夫差很满意,因为传来的消息都是好的,都是值得庆祝的,而他此时也正倚在馆娃宫的窗台,看着西施,作为对自己的奖赏。
他看得入了神。
他想起西施刚刚来的那天,生涩、胆怯,与现在尊贵大方的样子完全不同。
他又想起勾践来了,那是个可悲的人。他实在觉得勾践可悲,因为勾践好歹是个堂堂诸侯,却给他喂马,给他当垫脚石,甚至给他尝粪。
他想起勾践那副虔诚的样子就好笑,从鼻子里发出一声快意的“哼”,哪怕现在勾践正在前线与他的士兵对垒,他依然觉得勾践可悲。
难道不是吗?十年生聚,十年教训?他根本就不需要在前线指挥,越军就已经节节败退,有些差距就是天生摆在那里,无法缩短。
勾践赖以自豪的越国甲士呢?连影子都看不见,估计已经被吓得不敢出现了。
夫差的嘴弯成了一道愉快的弧度。
对了,还有那个范蠡,刚刚来到吴国为奴时,还是少年英俊,意气风发的,上一次来朝贡的时候鬓角连黑头发都看不见了。人都说两鬓白是因为相思,看不出这小子还是个情种。
夫差叹了口气,他觉得怪可惜的,这样的俊杰居然死心塌地地跟着勾践。听说越国还有个叫文种的,也是个人才,不过岁数大了点,估计也像伍子胥一样话多,灭了越国之后就不予重用了。

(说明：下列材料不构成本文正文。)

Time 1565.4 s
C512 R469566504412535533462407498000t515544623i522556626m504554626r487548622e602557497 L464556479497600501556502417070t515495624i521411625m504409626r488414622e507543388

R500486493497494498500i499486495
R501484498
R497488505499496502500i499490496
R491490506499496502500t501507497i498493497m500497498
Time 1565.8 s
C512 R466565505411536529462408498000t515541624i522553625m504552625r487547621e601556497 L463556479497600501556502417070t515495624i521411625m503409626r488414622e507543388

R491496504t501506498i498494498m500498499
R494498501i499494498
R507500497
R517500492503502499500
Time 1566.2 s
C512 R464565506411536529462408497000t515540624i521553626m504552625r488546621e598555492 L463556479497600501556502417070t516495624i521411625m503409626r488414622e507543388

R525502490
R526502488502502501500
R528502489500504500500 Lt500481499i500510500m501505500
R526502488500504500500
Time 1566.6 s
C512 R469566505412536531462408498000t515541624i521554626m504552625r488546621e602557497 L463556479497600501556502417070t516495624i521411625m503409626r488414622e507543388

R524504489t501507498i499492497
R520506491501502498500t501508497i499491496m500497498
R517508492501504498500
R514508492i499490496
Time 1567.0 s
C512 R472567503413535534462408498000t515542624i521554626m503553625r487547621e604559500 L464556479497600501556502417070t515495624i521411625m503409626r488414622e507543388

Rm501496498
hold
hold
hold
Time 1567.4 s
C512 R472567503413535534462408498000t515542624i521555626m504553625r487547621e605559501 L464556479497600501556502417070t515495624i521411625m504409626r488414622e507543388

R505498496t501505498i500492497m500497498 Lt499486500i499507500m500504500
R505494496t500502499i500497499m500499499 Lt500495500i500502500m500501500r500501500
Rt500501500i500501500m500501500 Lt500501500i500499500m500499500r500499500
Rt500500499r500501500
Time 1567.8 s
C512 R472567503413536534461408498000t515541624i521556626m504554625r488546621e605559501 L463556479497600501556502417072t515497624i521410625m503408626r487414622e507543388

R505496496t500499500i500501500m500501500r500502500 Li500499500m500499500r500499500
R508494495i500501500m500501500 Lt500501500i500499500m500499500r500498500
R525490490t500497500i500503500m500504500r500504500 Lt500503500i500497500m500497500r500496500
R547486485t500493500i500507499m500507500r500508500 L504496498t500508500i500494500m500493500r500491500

想到伍子胥,夫差心里空落落的,这老家伙死了快十年了,现在越想越觉得他不是会谋反的那种人。
他摇了摇头,停止任何可能的自责发端:作为王,是不容许也不会有错误的。
“大王,你在想什么?”西施穿着木屐,一步一步地走过来。她腰间总是系着一串铃铛,走起路来就叮叮当当的。
夫差挺直了身子:“没什么。”
他又打量了一遍自己的美人,西施突然笑了:“今天的你为什么这么怪?”
夫差本来想告诉她胜利的消息,但却忍住了,因为越国毕竟是她的家乡。他甚至发现,在西施来了之后,他对于越国每年的朝贡要求越来越低,他偶尔做的梦里,是他和西施在越国的土地上耕织。
不过这些他都没有说,作为王,是要冷血的,是注定与凡俗不同的。所以他转过身,望向南边的密林,淡淡地说:“今天的你很好看。”
他感受得到背后西施的呼吸,交织着古越土地上所有的春风和兰香,拂过他的脖颈。夫差已醉了,他的目光飘向南方,仿佛已看到吴军将士踏上越人的土地。他并不满足于此,他还想要强大的齐楚俯首称臣,甚至让西方版图辽阔的晋和神秘的秦都承认他诸侯霸主的地位。
但他收回目光后看到的东西,却让他的瞳孔急剧地收缩了起来。
越甲,不止一件的越甲,正在密林中穿行。
只有越人才用那种用藤曼编织油水泡成的野蛮的盔甲,那种墨绿色是夫差一生的梦魇。
他的父亲曾和勾践交战,勾践先派出了三行甲士。